Anne Waldman and Andrew Schelling, editors, Disembodied Poetics: Annals of the Jack Kerouac School
Rereading this collection after many years, I’m struck by the following perspectives from various writers I noted then and that still rev me up now …
Until you assert yourself nothing ever happens to you.
Jack Kerouac
This underground vehicle [along with local, cosmopolitan, and diamond vehicles in Buddhism] has equipped itself to trade in marketplaces across the planet. Its riders include Tu Fu, Milarepa, Lady Murasaki, Li Ching-chao, Basho, and Jack Kerouac. It is a night-wandering caravan, loaded down with strange and desirable goods, the goods of Poetry, and it picks its way along the treacherous trade routes of History, generously alert to the perils and needs of our own epoch. One could call it by a Sanskrit term, kavyayana—the Poetry Vehicle. Here the gospel lyric comes to mind—You don’t need no ticket, you just get on board.
Andrew Schelling
There is perhaps the poet’s Bodhisattva vow: to be a bridge, a boat, a fountain pen, a typewriter, a publisher, a school to anyone who has need of these “vehicles”—not personally, mind you, that it’s my particular style bridge, made in my image, my brand of typewriter of poetry.
Anne Waldman
Where are the thousand-dollar films that we circulate ourselves? You know what I am saying? Where are the little art galleries that fit only ten people at a time where they sell the painting for a dollar and a half or ten dollars? Where is that? Where is that little mimeograph stuff that we sell for two dollars or a dollar?
Amiri Baraka
Dream is the ocean into which all of twentieth century forms are being dumped, those forms being forms of dissolution, the dissolving of the old continuous narrative & lyric coherence & the reconstituting of them into fragments, collage-like entities, & disjunctive & often abstract pieces of languages. To change by breaking & regluing is not exactly to change , is it?
Alice Notley
What I want is a Muddy Waters/flamenco sound.
Jimi Hendrix
You learn more in a bar or sitting there looking at stuff on a wall or listening to music than you do from some lecture. I teach music for instance simply by putting on a record in the hallway in my department with the music playing. And it plays all the time. And people come by there, you know, they’re going someplace else, they’re not going there. And they say, “Professor, what is that?” I say, “That’s Duke Ellington.” “Oh yeah, who’s that?” What I’m saying is that even the most minute aspect of our lives has to be an arena in which we struggle to create an alternative to this.
Amiri Baraka
One scours the chronicles of poetry to locate heroes, secret friends—to read about tough minded struggles as our predecessors sought the mind-born sources of verse.
Andrew Schelling
In poetry workshops, I try to get the participants to read—first of all read the works of their predecessors, as far back as possible, and only then some of what their contemporaries are doing to see how these may be dealing with the various strands of the traditions.
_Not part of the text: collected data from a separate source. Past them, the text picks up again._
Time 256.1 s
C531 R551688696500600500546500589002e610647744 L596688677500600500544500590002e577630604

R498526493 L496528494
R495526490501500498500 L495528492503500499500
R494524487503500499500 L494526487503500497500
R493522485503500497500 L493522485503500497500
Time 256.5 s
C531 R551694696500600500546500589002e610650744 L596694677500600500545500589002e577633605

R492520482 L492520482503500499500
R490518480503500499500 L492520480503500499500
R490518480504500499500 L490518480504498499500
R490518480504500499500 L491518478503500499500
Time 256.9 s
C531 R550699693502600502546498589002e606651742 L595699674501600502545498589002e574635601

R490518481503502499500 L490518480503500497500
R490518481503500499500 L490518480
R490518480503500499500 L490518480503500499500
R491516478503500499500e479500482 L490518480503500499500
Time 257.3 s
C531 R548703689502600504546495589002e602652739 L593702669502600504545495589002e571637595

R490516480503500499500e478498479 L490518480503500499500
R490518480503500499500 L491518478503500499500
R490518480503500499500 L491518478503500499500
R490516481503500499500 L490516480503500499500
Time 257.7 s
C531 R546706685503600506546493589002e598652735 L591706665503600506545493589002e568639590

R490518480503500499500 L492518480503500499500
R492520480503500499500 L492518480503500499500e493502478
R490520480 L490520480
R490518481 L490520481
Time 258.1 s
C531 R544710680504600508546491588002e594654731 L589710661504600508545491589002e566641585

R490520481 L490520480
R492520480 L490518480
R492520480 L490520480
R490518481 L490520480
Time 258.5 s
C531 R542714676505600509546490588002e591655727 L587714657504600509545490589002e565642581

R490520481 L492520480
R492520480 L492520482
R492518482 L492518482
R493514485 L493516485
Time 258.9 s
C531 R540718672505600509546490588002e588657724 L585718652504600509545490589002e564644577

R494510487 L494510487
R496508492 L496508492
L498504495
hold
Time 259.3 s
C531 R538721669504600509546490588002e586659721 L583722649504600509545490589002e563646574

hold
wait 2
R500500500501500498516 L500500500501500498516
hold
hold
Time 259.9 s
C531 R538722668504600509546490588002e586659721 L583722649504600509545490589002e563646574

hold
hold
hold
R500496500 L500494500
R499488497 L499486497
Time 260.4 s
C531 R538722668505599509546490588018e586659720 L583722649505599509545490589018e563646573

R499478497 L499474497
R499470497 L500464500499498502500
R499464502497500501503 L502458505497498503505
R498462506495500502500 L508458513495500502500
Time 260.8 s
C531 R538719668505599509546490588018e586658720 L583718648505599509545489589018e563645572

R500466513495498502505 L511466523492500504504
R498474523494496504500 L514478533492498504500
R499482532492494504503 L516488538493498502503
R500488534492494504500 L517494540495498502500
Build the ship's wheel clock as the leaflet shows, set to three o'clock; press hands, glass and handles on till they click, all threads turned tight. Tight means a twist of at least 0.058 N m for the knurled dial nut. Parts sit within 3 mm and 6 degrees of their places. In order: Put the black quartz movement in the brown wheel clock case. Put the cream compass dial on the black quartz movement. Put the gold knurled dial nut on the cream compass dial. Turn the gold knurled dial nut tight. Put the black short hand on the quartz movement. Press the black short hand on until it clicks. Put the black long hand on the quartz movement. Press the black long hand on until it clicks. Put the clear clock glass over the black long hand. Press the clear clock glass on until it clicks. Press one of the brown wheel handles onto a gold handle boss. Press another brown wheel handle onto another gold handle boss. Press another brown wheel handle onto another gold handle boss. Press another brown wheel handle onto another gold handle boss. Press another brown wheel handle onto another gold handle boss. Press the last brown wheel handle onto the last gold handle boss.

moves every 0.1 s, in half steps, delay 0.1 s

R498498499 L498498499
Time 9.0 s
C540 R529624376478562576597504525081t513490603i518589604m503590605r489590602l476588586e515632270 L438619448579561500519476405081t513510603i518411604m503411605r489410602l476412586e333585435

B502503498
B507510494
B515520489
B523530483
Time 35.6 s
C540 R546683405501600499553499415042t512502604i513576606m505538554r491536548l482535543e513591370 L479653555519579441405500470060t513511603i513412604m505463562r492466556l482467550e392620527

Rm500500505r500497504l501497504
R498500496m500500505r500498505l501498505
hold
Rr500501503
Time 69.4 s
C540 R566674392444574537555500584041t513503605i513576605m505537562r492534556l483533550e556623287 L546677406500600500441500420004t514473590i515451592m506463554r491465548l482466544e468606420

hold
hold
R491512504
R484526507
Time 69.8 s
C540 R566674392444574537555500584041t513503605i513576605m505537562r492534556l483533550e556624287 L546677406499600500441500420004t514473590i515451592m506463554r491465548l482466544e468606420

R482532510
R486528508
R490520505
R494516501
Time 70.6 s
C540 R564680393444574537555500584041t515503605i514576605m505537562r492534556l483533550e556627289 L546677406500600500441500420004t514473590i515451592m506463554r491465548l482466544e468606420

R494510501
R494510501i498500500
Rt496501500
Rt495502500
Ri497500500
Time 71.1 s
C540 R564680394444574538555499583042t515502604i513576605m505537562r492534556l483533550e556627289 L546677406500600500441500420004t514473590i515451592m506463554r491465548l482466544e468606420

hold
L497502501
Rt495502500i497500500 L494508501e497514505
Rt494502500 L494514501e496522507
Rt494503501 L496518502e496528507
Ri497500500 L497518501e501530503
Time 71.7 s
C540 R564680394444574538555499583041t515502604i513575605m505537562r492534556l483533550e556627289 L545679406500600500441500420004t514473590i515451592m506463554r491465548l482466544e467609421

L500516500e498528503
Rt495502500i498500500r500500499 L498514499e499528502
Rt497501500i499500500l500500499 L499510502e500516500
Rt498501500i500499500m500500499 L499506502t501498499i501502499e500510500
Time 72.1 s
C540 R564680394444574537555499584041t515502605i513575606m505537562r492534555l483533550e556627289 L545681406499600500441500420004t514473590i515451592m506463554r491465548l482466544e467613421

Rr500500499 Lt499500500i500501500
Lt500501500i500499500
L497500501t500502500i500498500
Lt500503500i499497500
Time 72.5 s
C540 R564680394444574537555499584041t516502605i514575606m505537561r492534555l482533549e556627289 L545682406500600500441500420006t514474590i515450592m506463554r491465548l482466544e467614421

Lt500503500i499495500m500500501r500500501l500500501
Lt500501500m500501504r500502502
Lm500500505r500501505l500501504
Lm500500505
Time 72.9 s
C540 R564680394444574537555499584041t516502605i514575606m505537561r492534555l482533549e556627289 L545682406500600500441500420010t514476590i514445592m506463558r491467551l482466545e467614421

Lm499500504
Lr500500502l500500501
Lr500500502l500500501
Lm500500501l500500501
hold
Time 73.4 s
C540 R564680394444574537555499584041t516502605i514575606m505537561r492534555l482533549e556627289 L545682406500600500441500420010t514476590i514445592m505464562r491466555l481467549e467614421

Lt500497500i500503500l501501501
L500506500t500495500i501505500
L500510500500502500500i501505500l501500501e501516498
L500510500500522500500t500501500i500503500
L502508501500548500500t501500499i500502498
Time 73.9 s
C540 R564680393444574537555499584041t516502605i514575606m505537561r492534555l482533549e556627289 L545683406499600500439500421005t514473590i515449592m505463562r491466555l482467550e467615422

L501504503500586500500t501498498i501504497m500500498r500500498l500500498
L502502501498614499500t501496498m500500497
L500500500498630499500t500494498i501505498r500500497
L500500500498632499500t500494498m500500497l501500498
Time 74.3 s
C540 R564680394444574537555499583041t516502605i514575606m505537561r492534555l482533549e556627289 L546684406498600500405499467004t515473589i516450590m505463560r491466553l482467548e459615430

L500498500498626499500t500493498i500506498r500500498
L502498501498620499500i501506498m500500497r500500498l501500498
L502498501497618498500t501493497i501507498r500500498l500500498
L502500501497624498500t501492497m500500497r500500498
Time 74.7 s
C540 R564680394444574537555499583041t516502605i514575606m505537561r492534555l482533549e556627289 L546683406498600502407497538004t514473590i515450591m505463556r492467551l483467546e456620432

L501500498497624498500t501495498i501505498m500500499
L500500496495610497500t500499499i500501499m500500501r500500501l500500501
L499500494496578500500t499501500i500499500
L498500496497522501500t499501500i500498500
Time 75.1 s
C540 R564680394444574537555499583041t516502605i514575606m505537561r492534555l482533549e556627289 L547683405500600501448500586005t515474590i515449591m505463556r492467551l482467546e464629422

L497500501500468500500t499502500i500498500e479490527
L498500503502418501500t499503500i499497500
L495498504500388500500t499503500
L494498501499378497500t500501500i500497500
Read, read, read. Then, when something really “gets” to you, one way or another, read it again: read it very closely: word for word, and think about each word and why it is where it is. Now read your own work that way.
Anselm Hollo
Robert Louis Stevenson had someone in Kidnapped say, “Life is all a variorum.” If there were a job description for life, it would be that. It is not that we do it, it is that we are it—alive, and various. And all around us it is the same—i.e., various.